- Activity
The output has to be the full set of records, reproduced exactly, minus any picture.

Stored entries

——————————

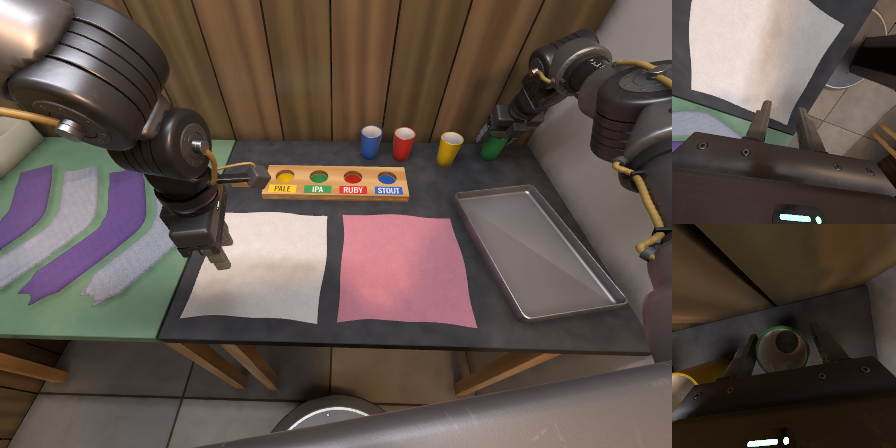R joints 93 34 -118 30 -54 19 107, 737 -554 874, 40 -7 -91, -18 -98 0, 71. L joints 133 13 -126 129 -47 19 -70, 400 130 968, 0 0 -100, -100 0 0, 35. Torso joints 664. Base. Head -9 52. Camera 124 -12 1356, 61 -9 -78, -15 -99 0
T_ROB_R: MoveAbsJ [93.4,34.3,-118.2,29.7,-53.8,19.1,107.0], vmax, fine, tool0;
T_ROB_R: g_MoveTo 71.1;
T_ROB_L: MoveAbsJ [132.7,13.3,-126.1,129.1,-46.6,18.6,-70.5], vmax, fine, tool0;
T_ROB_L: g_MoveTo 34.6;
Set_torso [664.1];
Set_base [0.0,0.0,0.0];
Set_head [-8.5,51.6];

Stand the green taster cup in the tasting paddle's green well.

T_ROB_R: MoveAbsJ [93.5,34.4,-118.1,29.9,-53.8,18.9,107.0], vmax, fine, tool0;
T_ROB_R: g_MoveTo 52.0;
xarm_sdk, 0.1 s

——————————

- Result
R joints 93 34 -118 30 -54 19 107, 737 -554 874, 40 -7 -91, -18 -98 0, 71. L joints 133 13 -126 129 -47 19 -70, 400 130 968, 0 0 -100, -100 0 0, 35. Torso joints 664. Base. Head -9 52. Camera 124 -12 1356, 61 -9 -78, -15 -99 0
T_ROB_R: MoveAbsJ [93.4,34.3,-118.2,29.7,-53.8,19.1,107.0], vmax, fine, tool0;
T_ROB_R: g_MoveTo 71.1;
T_ROB_L: MoveAbsJ [132.7,13.3,-126.1,129.1,-46.6,18.6,-70.5], vmax, fine, tool0;
T_ROB_L: g_MoveTo 34.6;
Set_torso [664.1];
Set_base [0.0,0.0,0.0];
Set_head [-8.5,51.6];

Stand the green taster cup in the tasting paddle's green well.

T_ROB_R: MoveAbsJ [93.5,34.4,-118.1,29.9,-53.8,18.9,107.0], vmax, fine, tool0;
T_ROB_R: g_MoveTo 52.0;
xarm_sdk, 0.1 s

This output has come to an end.